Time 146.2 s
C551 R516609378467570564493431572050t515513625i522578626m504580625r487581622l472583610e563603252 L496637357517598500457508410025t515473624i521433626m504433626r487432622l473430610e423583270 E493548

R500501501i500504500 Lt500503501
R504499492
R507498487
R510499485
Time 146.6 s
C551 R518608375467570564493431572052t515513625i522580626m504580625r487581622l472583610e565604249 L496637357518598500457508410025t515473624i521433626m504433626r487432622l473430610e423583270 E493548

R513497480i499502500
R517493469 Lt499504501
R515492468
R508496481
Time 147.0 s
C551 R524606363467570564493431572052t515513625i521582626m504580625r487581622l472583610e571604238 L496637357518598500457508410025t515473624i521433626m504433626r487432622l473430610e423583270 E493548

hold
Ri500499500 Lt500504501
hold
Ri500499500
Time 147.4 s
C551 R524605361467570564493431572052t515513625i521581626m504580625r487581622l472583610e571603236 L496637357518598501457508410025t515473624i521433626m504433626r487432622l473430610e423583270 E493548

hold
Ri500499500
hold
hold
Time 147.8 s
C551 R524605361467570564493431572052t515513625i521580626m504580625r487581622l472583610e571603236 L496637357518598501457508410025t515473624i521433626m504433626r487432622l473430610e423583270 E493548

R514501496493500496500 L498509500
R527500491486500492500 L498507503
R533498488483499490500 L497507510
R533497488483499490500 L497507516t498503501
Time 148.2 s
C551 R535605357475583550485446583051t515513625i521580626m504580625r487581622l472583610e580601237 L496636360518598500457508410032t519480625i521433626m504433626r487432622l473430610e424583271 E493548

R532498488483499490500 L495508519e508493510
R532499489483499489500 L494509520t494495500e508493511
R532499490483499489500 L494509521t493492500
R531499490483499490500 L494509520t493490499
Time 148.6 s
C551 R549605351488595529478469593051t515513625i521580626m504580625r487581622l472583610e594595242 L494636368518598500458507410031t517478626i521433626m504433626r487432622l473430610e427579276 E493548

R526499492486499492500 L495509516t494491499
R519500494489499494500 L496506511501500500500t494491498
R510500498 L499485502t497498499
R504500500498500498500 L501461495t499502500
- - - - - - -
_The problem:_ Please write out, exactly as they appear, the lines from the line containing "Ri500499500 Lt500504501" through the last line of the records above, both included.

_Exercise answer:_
Ri500499500 Lt500504501
hold
Ri500499500
Time 147.4 s
C551 R524605361467570564493431572052t515513625i521581626m504580625r487581622l472583610e571603236 L496637357518598501457508410025t515473624i521433626m504433626r487432622l473430610e423583270 E493548

hold
Ri500499500
hold
hold
Time 147.8 s
C551 R524605361467570564493431572052t515513625i521580626m504580625r487581622l472583610e571603236 L496637357518598501457508410025t515473624i521433626m504433626r487432622l473430610e423583270 E493548

R514501496493500496500 L498509500
R527500491486500492500 L498507503
R533498488483499490500 L497507510
R533497488483499490500 L497507516t498503501
Time 148.2 s
C551 R535605357475583550485446583051t515513625i521580626m504580625r487581622l472583610e580601237 L496636360518598500457508410032t519480625i521433626m504433626r487432622l473430610e424583271 E493548

R532498488483499490500 L495508519e508493510
R532499489483499489500 L494509520t494495500e508493511
R532499490483499489500 L494509521t493492500
R531499490483499490500 L494509520t493490499
Time 148.6 s
C551 R549605351488595529478469593051t515513625i521580626m504580625r487581622l472583610e594595242 L494636368518598500458507410031t517478626i521433626m504433626r487432622l473430610e427579276 E493548

R526499492486499492500 L495509516t494491499
R519500494489499494500 L496506511501500500500t494491498
R510500498 L499485502t497498499
R504500500498500498500 L501461495t499502500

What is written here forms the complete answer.